Hao Fengyuan, Li Xiaodong, Zheng Chengshi
Key Laboratory of Noise and Vibration Research, Institute of Acoustics, Chinese Academy of Sciences, Beijing, 100190, China; University of Chinese Academy of Sciences, Beijing, 100049, China.
Key Laboratory of Noise and Vibration Research, Institute of Acoustics, Chinese Academy of Sciences, Beijing, 100190, China; University of Chinese Academy of Sciences, Beijing, 100049, China.
Neural Netw. 2023 Sep;166:566-578. doi: 10.1016/j.neunet.2023.07.043. Epub 2023 Aug 1.
End-to-end neural diarization (EEND) which has the capability to directly output speaker diarization results and handle overlapping speech has attracted more and more attention due to its promising performance. Although existing EEND-based methods often outperform clustering-based methods, they cannot generalize well to unseen test sets because fixed attractors are often utilized to estimate speech activities of each speaker. An iterative adaptive attractor estimation (IAAE) network was proposed to refine diarization results, in which the self-attentive EEND (SA-EEND) was implemented to initialize diarization results and frame-wise embeddings.

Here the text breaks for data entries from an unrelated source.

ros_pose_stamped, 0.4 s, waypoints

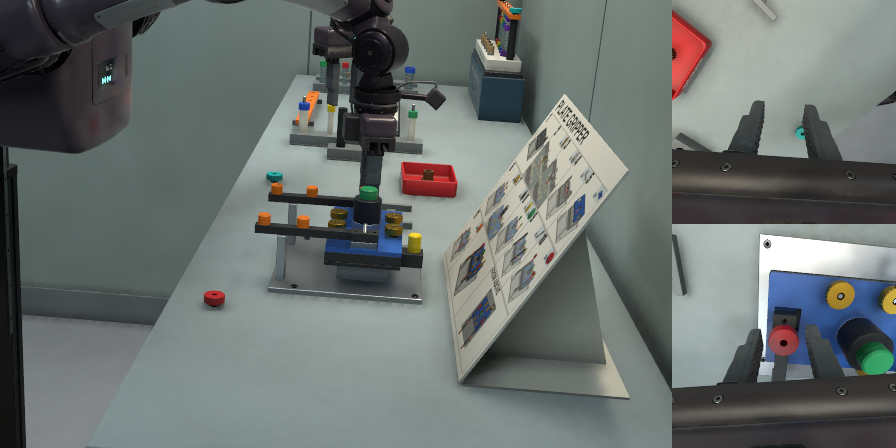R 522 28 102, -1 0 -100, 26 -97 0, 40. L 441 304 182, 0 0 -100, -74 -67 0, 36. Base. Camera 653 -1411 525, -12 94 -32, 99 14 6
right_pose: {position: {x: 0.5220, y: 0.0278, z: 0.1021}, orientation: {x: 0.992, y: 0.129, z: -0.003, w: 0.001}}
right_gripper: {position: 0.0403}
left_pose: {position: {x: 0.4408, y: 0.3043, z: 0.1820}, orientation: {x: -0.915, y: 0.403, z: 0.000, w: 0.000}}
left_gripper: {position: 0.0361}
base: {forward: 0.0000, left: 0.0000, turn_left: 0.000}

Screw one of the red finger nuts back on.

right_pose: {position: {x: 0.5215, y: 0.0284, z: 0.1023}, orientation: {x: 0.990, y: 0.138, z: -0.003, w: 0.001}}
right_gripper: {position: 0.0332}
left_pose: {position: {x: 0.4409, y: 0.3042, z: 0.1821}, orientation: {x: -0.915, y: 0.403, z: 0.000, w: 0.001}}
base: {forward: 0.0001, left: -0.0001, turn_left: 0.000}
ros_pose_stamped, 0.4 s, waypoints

There are two main parts in the proposed IAAE network: an attention-based pooling was designed to obtain a rough estimation of the attractors based on the diarization results of the previous iteration, and an adaptive attractor was then calculated by using transformer decoder blocks. A unified training framework was proposed to further improve the diarization performance, making the embeddings more discriminable based on the well separated attractors. We evaluated the proposed method on both the simulated mixtures and the real CALLHOME dataset using the diarization error rate (DER). Our proposed method provides relative reductions in DER by up to 44.8% on simulated 2-speaker mixtures and 23.6% on the CALLHOME dataset over the baseline SA-EEND at the 2nd iteration step. We also demonstrated that with an increasing number of refinement steps applied, the DER on the CALLHOME dataset could be further reduced to 7.36%, achieving the state-of-the-art diarization results when compared with other methods.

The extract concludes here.